Controls were identified from the same 48-county region as the cases and were frequency-matched to the ovarian cancer cases on the basis of race (black or nonblack) and age (5-year age categories) using list-assisted random digit dialing. Controls had to have at least 1 intact ovary and no prior diagnosis of ovarian cancer. Among eligible controls who were identified, 73% agreed to be contacted and be sent additional study information. Among those sent additional study information, the response rate was 64% with an overall response rate of 47%.

The study protocol was approved by the Duke University Medical Center Institutional Review Board and the human subjects committees at each of the participating institutions. All participants signed a written informed consent form.

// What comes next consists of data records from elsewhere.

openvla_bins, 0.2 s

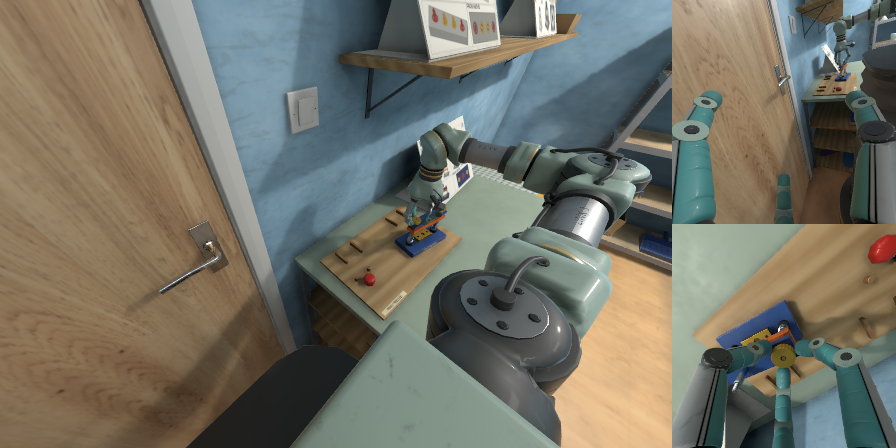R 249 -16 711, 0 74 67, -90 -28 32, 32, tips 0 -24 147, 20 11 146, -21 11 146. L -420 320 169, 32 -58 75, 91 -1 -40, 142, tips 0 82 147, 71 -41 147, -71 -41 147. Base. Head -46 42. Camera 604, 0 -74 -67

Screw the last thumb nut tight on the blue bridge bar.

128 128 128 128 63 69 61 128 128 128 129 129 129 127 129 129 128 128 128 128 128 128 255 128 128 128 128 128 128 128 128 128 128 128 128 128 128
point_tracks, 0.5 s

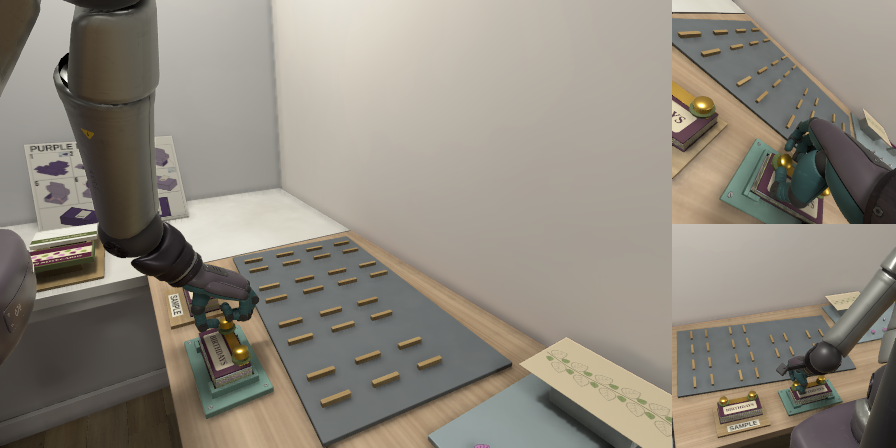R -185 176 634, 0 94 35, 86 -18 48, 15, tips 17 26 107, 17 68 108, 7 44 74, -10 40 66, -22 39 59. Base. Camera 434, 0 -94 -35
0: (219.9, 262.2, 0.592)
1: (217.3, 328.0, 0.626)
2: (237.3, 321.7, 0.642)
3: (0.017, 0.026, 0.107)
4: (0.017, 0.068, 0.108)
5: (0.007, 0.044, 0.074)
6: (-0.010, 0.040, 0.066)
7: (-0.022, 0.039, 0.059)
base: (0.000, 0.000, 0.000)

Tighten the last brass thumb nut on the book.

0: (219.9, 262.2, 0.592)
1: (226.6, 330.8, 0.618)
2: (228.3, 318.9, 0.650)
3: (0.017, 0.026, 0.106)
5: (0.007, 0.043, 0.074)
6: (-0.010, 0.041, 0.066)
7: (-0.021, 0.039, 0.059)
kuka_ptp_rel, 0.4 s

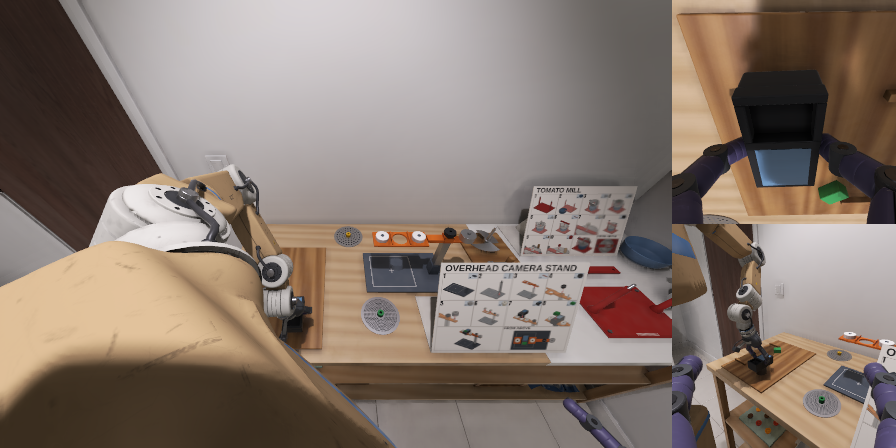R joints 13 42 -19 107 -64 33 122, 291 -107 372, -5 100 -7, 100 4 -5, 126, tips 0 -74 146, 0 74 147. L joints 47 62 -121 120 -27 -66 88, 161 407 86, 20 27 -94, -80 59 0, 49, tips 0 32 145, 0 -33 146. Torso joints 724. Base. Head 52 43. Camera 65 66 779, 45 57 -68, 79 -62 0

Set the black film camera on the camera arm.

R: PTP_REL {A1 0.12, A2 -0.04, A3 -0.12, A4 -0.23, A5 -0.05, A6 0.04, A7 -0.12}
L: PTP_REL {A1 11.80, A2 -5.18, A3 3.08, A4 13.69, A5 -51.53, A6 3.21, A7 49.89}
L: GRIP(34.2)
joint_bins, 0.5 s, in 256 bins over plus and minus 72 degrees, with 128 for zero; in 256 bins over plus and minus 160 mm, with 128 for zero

A 90-minute questionnaire was administered in person to obtain information on known and suspected ovarian cancer risk factors. The median time from diagnosis to interview was 4.5 months. Participants were asked to provide information about medications for pain or inflammation that they had taken regularly for at least 3 months in the 5 years before diagnosis (for cases) or interview (for controls). The indication for use of the medication as well as the frequency and duration of use was obtained. To assist in recall, we provided a pictorial display of prescription and over-the-counter medications, including NSAIDs (but not COX-2 inhibitors), and acetaminophen. During the first 2 years of data collection, aspirin use was not ascertained. These subjects were classified as nonusers in the primary analysis; the analysis then was repeated after omitting these subjects. Because cases and controls were similarly queried about aspirin use, the effect of including subjects for whom information on aspirin use was not available, and thus misclassifying some users as nonusers, should have attenuated the relationship between aspirin use and ovarian cancer risk.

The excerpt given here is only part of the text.